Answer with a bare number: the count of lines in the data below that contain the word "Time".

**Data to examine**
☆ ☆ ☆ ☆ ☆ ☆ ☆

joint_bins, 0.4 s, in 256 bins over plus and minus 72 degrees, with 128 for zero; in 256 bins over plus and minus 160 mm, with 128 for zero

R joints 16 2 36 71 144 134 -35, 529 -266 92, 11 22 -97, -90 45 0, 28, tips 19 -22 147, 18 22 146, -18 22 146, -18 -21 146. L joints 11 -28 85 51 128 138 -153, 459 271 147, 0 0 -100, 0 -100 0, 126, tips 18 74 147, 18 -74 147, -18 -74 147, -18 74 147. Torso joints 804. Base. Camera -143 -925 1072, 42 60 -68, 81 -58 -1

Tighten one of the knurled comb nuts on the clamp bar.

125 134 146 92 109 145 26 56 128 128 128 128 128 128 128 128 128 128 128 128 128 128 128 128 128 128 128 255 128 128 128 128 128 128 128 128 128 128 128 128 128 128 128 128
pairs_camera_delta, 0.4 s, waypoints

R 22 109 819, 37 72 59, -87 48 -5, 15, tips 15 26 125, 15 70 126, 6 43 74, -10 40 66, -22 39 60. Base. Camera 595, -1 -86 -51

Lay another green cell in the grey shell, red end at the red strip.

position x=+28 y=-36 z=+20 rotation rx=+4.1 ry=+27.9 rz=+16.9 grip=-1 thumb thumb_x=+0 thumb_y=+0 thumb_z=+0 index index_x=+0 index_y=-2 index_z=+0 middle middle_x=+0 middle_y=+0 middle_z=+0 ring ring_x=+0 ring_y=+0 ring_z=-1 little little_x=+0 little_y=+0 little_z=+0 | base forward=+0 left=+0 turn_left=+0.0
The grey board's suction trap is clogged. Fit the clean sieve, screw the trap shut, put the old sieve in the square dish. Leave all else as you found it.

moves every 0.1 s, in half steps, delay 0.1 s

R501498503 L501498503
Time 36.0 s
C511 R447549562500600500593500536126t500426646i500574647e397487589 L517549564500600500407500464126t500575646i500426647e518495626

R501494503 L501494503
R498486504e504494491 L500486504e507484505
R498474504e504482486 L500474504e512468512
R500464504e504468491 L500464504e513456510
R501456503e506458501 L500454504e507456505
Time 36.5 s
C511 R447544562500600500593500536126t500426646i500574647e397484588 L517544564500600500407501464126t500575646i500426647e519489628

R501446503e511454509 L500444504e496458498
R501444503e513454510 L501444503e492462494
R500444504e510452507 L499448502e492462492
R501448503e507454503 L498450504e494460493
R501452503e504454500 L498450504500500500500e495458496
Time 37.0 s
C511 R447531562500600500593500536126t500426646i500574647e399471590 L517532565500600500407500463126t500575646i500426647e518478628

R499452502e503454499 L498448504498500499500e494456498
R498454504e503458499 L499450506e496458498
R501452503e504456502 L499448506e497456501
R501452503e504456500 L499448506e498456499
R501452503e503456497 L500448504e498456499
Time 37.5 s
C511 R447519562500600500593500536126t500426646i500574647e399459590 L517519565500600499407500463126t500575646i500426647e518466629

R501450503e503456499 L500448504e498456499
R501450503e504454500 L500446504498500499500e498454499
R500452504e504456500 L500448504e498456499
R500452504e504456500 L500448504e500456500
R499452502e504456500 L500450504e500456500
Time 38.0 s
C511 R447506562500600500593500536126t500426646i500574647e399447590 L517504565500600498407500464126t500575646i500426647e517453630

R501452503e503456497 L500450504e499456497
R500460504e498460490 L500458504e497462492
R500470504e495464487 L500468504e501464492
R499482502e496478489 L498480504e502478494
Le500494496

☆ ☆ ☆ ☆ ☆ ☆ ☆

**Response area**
5